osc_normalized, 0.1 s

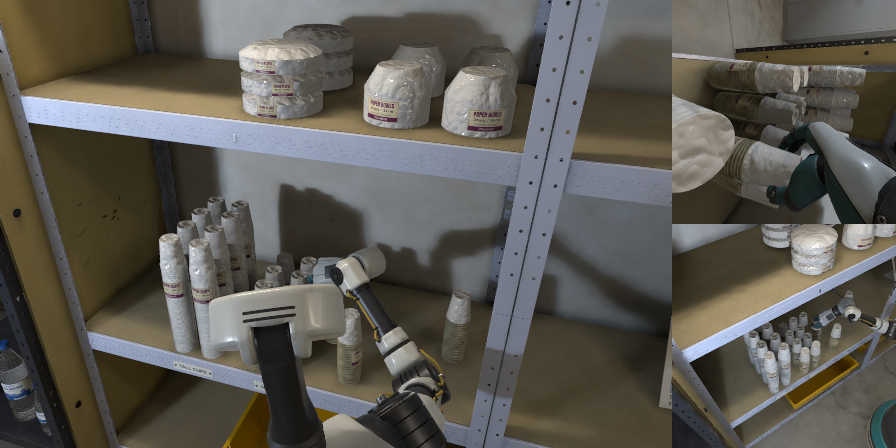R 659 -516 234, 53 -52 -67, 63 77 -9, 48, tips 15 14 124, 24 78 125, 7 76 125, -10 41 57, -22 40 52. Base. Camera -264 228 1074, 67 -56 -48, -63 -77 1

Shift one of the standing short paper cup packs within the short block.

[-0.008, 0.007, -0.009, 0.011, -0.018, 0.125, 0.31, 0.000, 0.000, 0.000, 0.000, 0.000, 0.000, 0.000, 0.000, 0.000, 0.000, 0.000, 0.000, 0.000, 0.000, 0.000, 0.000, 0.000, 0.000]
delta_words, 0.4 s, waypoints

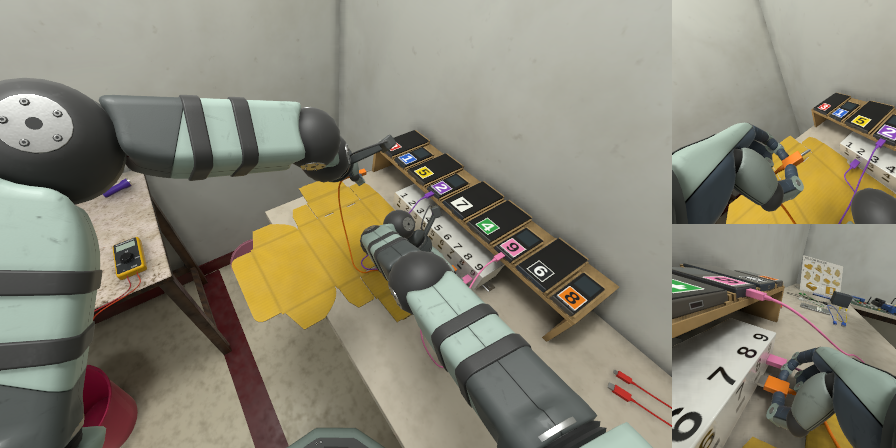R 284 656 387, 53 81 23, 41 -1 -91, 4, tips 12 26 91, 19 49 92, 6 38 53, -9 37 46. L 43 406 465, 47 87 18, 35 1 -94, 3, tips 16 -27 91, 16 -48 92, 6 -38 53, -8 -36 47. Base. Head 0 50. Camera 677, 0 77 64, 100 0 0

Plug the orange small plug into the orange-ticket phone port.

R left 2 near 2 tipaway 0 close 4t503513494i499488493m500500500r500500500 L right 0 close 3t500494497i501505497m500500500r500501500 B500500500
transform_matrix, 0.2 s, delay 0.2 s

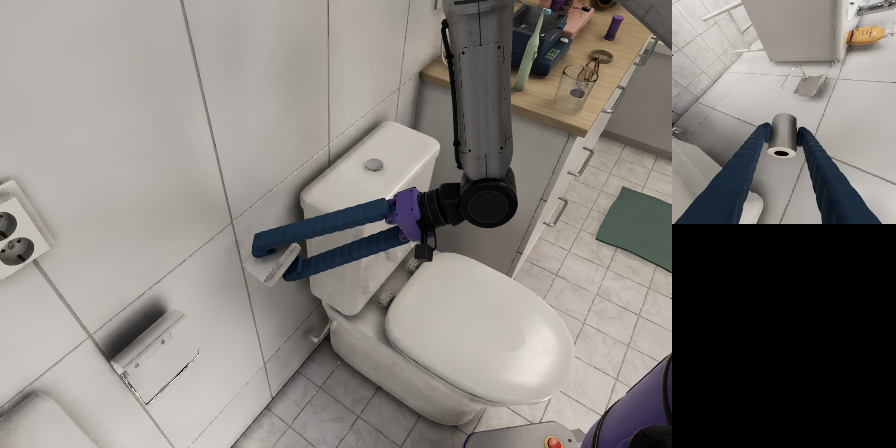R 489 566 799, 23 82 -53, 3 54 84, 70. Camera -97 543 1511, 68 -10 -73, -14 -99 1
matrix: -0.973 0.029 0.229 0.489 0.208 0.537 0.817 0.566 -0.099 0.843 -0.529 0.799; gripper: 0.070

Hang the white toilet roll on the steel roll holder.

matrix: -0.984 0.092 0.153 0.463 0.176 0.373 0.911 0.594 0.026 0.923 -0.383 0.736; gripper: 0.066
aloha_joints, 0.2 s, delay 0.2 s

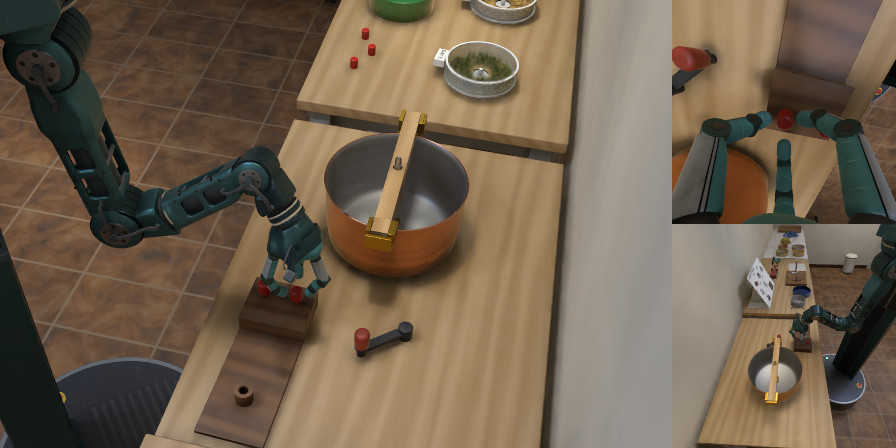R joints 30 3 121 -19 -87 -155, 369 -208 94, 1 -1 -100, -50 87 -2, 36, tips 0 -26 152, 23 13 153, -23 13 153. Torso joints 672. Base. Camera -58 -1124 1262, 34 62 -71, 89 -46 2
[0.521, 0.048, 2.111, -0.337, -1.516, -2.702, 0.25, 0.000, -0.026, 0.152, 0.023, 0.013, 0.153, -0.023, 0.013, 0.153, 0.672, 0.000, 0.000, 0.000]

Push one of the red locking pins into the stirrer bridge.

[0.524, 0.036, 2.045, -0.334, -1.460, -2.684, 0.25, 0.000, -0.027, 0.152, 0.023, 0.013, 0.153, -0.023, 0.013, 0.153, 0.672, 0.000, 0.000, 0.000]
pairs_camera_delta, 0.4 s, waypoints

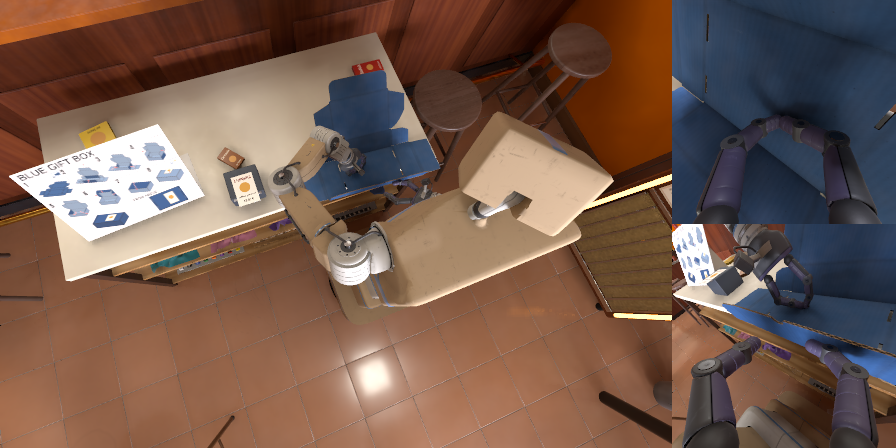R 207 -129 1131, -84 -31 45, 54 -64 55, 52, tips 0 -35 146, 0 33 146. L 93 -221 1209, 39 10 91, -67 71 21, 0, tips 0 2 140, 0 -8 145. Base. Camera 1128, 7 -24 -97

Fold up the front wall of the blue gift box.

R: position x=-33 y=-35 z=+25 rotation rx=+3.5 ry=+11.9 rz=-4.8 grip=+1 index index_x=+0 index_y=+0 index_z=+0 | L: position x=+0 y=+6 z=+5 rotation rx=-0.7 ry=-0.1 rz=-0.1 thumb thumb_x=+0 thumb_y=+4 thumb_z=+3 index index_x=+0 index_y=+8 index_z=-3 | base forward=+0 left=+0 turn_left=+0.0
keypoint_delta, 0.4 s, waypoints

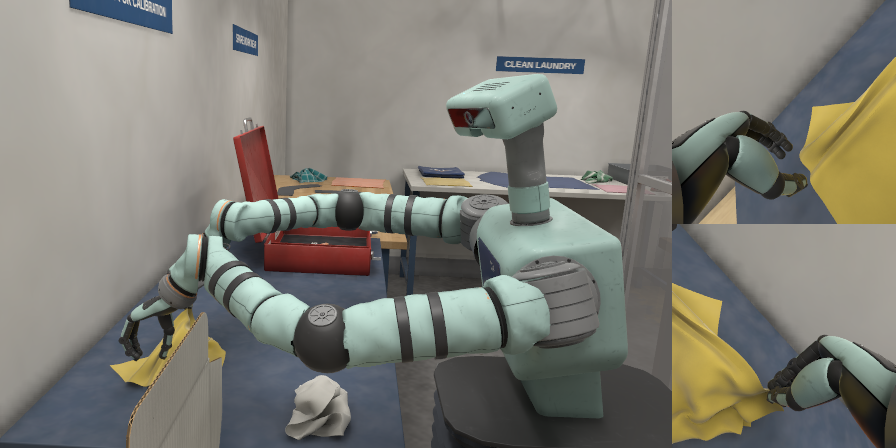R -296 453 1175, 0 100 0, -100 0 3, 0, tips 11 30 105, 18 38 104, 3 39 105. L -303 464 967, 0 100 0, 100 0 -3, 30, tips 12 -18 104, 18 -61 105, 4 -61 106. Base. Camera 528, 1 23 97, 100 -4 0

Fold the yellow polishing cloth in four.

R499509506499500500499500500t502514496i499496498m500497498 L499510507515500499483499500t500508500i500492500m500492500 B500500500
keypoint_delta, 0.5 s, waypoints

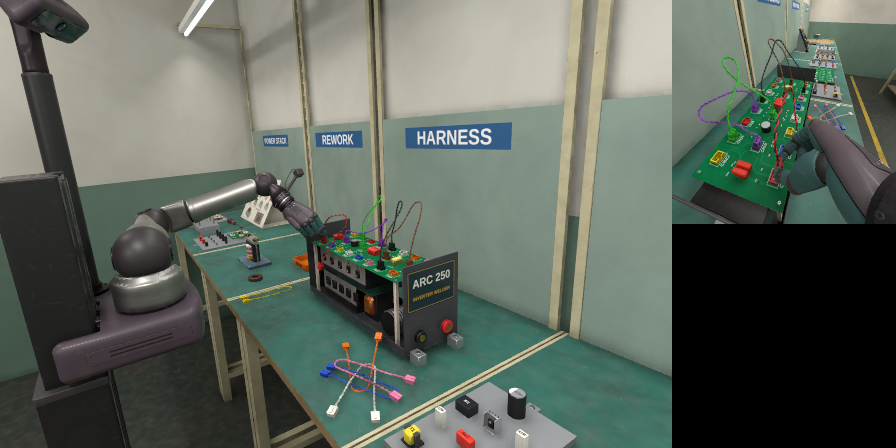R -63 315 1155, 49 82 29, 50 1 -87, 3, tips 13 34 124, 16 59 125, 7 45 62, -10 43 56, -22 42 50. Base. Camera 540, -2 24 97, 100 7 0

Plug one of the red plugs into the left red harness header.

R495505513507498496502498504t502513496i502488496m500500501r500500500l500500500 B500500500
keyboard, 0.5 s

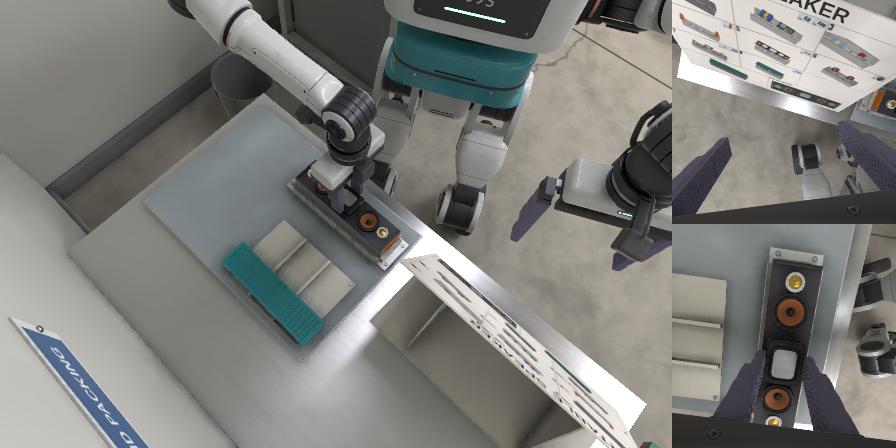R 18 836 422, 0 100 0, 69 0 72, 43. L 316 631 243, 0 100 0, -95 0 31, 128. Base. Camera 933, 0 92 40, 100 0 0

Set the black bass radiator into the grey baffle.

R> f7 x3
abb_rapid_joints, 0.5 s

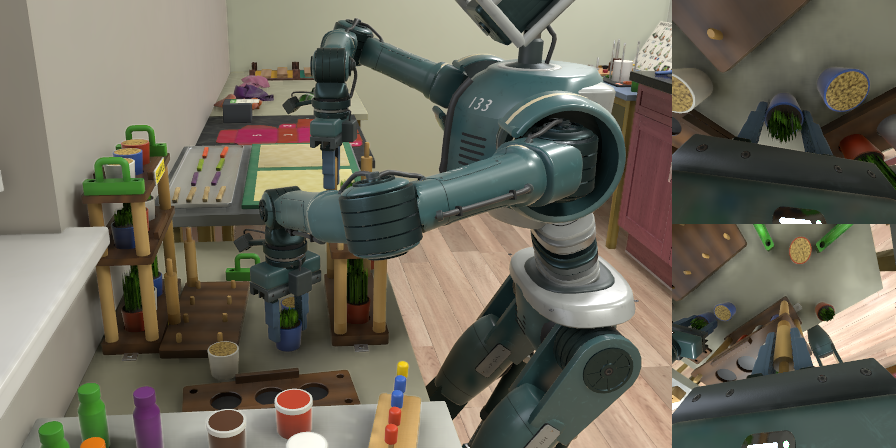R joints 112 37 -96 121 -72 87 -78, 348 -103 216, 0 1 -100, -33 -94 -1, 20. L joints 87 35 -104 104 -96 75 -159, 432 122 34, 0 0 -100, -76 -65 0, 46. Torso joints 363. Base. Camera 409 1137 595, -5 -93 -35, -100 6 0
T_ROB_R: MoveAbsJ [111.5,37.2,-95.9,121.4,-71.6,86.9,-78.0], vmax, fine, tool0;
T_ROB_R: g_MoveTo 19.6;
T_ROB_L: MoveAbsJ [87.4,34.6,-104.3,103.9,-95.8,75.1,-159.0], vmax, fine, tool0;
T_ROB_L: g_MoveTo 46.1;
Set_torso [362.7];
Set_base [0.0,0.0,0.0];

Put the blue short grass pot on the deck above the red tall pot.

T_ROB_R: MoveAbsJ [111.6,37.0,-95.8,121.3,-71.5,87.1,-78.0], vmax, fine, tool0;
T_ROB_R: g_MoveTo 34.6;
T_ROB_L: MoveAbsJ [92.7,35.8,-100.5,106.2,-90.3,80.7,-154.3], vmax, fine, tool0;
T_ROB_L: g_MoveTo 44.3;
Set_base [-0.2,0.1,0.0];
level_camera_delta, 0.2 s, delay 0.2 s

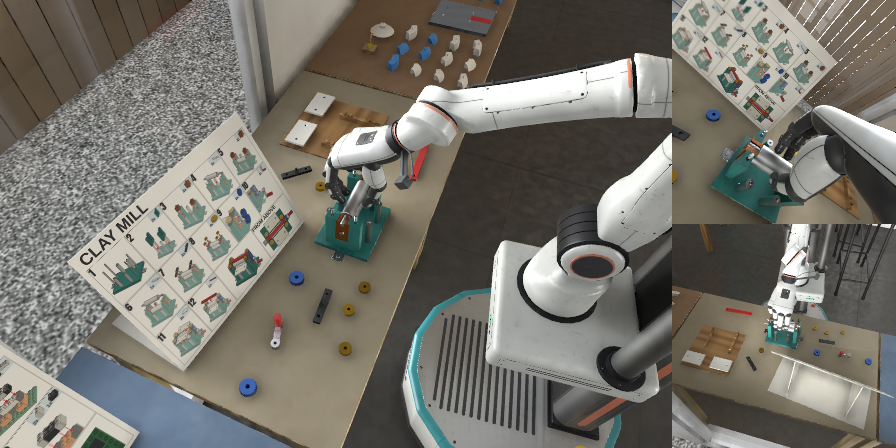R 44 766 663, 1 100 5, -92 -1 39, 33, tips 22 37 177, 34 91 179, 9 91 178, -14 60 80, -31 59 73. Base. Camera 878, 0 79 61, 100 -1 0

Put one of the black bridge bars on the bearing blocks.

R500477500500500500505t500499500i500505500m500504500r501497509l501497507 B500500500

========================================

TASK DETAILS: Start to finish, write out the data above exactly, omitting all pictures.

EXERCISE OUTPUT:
osc_normalized, 0.1 s

R 659 -516 234, 53 -52 -67, 63 77 -9, 48, tips 15 14 124, 24 78 125, 7 76 125, -10 41 57, -22 40 52. Base. Camera -264 228 1074, 67 -56 -48, -63 -77 1

Shift one of the standing short paper cup packs within the short block.

[-0.008, 0.007, -0.009, 0.011, -0.018, 0.125, 0.31, 0.000, 0.000, 0.000, 0.000, 0.000, 0.000, 0.000, 0.000, 0.000, 0.000, 0.000, 0.000, 0.000, 0.000, 0.000, 0.000, 0.000, 0.000]
delta_words, 0.4 s, waypoints

R 284 656 387, 53 81 23, 41 -1 -91, 4, tips 12 26 91, 19 49 92, 6 38 53, -9 37 46. L 43 406 465, 47 87 18, 35 1 -94, 3, tips 16 -27 91, 16 -48 92, 6 -38 53, -8 -36 47. Base. Head 0 50. Camera 677, 0 77 64, 100 0 0

Plug the orange small plug into the orange-ticket phone port.

R left 2 near 2 tipaway 0 close 4t503513494i499488493m500500500r500500500 L right 0 close 3t500494497i501505497m500500500r500501500 B500500500
transform_matrix, 0.2 s, delay 0.2 s

R 489 566 799, 23 82 -53, 3 54 84, 70. Camera -97 543 1511, 68 -10 -73, -14 -99 1
matrix: -0.973 0.029 0.229 0.489 0.208 0.537 0.817 0.566 -0.099 0.843 -0.529 0.799; gripper: 0.070

Hang the white toilet roll on the steel roll holder.

matrix: -0.984 0.092 0.153 0.463 0.176 0.373 0.911 0.594 0.026 0.923 -0.383 0.736; gripper: 0.066
aloha_joints, 0.2 s, delay 0.2 s

R joints 30 3 121 -19 -87 -155, 369 -208 94, 1 -1 -100, -50 87 -2, 36, tips 0 -26 152, 23 13 153, -23 13 153. Torso joints 672. Base. Camera -58 -1124 1262, 34 62 -71, 89 -46 2
[0.521, 0.048, 2.111, -0.337, -1.516, -2.702, 0.25, 0.000, -0.026, 0.152, 0.023, 0.013, 0.153, -0.023, 0.013, 0.153, 0.672, 0.000, 0.000, 0.000]

Push one of the red locking pins into the stirrer bridge.

[0.524, 0.036, 2.045, -0.334, -1.460, -2.684, 0.25, 0.000, -0.027, 0.152, 0.023, 0.013, 0.153, -0.023, 0.013, 0.153, 0.672, 0.000, 0.000, 0.000]
pairs_camera_delta, 0.4 s, waypoints

R 207 -129 1131, -84 -31 45, 54 -64 55, 52, tips 0 -35 146, 0 33 146. L 93 -221 1209, 39 10 91, -67 71 21, 0, tips 0 2 140, 0 -8 145. Base. Camera 1128, 7 -24 -97

Fold up the front wall of the blue gift box.

R: position x=-33 y=-35 z=+25 rotation rx=+3.5 ry=+11.9 rz=-4.8 grip=+1 index index_x=+0 index_y=+0 index_z=+0 | L: position x=+0 y=+6 z=+5 rotation rx=-0.7 ry=-0.1 rz=-0.1 thumb thumb_x=+0 thumb_y=+4 thumb_z=+3 index index_x=+0 index_y=+8 index_z=-3 | base forward=+0 left=+0 turn_left=+0.0
keypoint_delta, 0.4 s, waypoints

R -296 453 1175, 0 100 0, -100 0 3, 0, tips 11 30 105, 18 38 104, 3 39 105. L -303 464 967, 0 100 0, 100 0 -3, 30, tips 12 -18 104, 18 -61 105, 4 -61 106. Base. Camera 528, 1 23 97, 100 -4 0

Fold the yellow polishing cloth in four.

R499509506499500500499500500t502514496i499496498m500497498 L499510507515500499483499500t500508500i500492500m500492500 B500500500
keypoint_delta, 0.5 s, waypoints

R -63 315 1155, 49 82 29, 50 1 -87, 3, tips 13 34 124, 16 59 125, 7 45 62, -10 43 56, -22 42 50. Base. Camera 540, -2 24 97, 100 7 0

Plug one of the red plugs into the left red harness header.

R495505513507498496502498504t502513496i502488496m500500501r500500500l500500500 B500500500
keyboard, 0.5 s

R 18 836 422, 0 100 0, 69 0 72, 43. L 316 631 243, 0 100 0, -95 0 31, 128. Base. Camera 933, 0 92 40, 100 0 0

Set the black bass radiator into the grey baffle.

R> f7 x3
abb_rapid_joints, 0.5 s

R joints 112 37 -96 121 -72 87 -78, 348 -103 216, 0 1 -100, -33 -94 -1, 20. L joints 87 35 -104 104 -96 75 -159, 432 122 34, 0 0 -100, -76 -65 0, 46. Torso joints 363. Base. Camera 409 1137 595, -5 -93 -35, -100 6 0
T_ROB_R: MoveAbsJ [111.5,37.2,-95.9,121.4,-71.6,86.9,-78.0], vmax, fine, tool0;
T_ROB_R: g_MoveTo 19.6;
T_ROB_L: MoveAbsJ [87.4,34.6,-104.3,103.9,-95.8,75.1,-159.0], vmax, fine, tool0;
T_ROB_L: g_MoveTo 46.1;
Set_torso [362.7];
Set_base [0.0,0.0,0.0];

Put the blue short grass pot on the deck above the red tall pot.

T_ROB_R: MoveAbsJ [111.6,37.0,-95.8,121.3,-71.5,87.1,-78.0], vmax, fine, tool0;
T_ROB_R: g_MoveTo 34.6;
T_ROB_L: MoveAbsJ [92.7,35.8,-100.5,106.2,-90.3,80.7,-154.3], vmax, fine, tool0;
T_ROB_L: g_MoveTo 44.3;
Set_base [-0.2,0.1,0.0];
level_camera_delta, 0.2 s, delay 0.2 s

R 44 766 663, 1 100 5, -92 -1 39, 33, tips 22 37 177, 34 91 179, 9 91 178, -14 60 80, -31 59 73. Base. Camera 878, 0 79 61, 100 -1 0

Put one of the black bridge bars on the bearing blocks.

R500477500500500500505t500499500i500505500m500504500r501497509l501497507 B500500500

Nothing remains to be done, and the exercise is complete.